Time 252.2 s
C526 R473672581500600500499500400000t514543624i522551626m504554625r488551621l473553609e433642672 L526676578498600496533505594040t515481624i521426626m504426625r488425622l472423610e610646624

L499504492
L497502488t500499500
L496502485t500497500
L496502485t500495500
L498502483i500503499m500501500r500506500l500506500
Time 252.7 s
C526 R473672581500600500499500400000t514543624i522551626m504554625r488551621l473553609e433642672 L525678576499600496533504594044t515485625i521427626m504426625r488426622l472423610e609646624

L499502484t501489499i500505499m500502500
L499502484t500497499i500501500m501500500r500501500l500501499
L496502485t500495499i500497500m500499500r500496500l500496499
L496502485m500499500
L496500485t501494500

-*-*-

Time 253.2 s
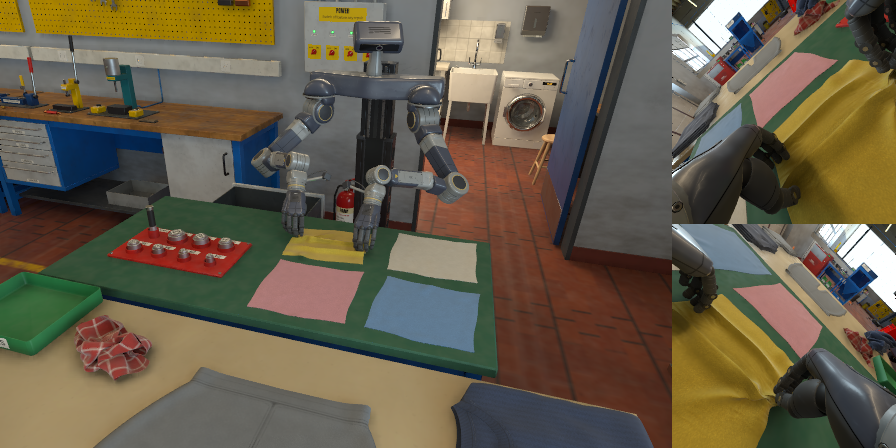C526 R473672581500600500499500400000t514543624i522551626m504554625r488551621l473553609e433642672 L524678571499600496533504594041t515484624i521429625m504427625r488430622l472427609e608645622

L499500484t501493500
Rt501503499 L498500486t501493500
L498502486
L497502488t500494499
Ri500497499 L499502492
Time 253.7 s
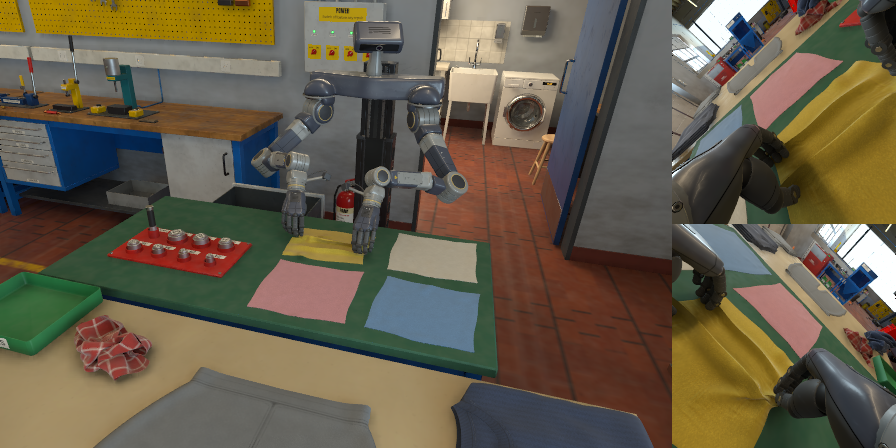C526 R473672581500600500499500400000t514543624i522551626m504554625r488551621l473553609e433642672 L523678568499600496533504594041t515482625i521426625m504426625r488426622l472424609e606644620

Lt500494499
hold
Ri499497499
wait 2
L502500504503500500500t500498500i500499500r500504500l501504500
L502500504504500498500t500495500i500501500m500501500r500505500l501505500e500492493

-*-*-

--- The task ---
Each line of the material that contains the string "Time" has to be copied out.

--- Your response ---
Time 252.2 s
Time 252.7 s
Time 253.2 s
Time 253.7 s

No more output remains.